My dad, Richard Bence, used to be an inspirational speaker as a side-gig to his successful dentistry career. His signature speech was published in a book called Build a Better You-Starting Now! Vol.6 when I was still a kid. I grew up listening to this story and it inspires me to this day.
He started his chapter of the book with a list of practical ways, which are still relevant, to build success in your life. And then he closed it out with a story to inspire us all. When we feel like we can’t do it and we want to give up, we need stories like this. Enjoy…
It begins. . . with the birth of a baby girl. Two weeks after her birth, while I was on a business trip, I called home and was told that this little baby had developed a fever. The next morning, she was hospitalized with spinal meningitis.
(This girl was not me. It is my sister who is 2 years older than me.)
She had been admitted to McConnell AFB hospital, but at noon she was transferred to the pediatric clinic at St. Joseph’s Hospital in Wichita, Kansas. Her condition was critical, and she was not expected to live through the night. During the next 18 hours, I drove the 1200 miles to Wichita. She was still alive.
My daughter had convulsions for five days, during which she was given enormous dosages of antibiotics. When she was dismissed from the hospital three weeks later, the neurologist and the pediatrician stated that she most certainly had suffered brain damage.
(My sister was not expected to live a normal life. The doctors predicted that she would have severe disabilities.)

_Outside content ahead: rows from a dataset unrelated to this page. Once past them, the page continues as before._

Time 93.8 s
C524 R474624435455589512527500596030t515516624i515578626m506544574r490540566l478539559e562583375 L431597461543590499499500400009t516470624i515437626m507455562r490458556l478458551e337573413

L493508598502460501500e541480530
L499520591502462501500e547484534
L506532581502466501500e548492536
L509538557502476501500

By the time she was three years old, it was obvious that this delightful little girl was. . . experiencing difficulties with motor coordination and had diagnosable learning disabilities. She attended a school for children with learning disabilities for the next six years and transitioned to the public-school system’s “learning disabled” curriculum.
Nearly three months before her sixth birthday, she came to me and said, “Dad, take the training wheels off my bicycle—I’m going to learn to ride without them before my birthday.”
Day after day she sat on the bicycle, moving it back and forth on the driveway, tipping it from side to side, trying to balance it. One day, a month or so after the training wheels were removed, I watched her from the window. I concluded that she was not likely to accomplish her goal.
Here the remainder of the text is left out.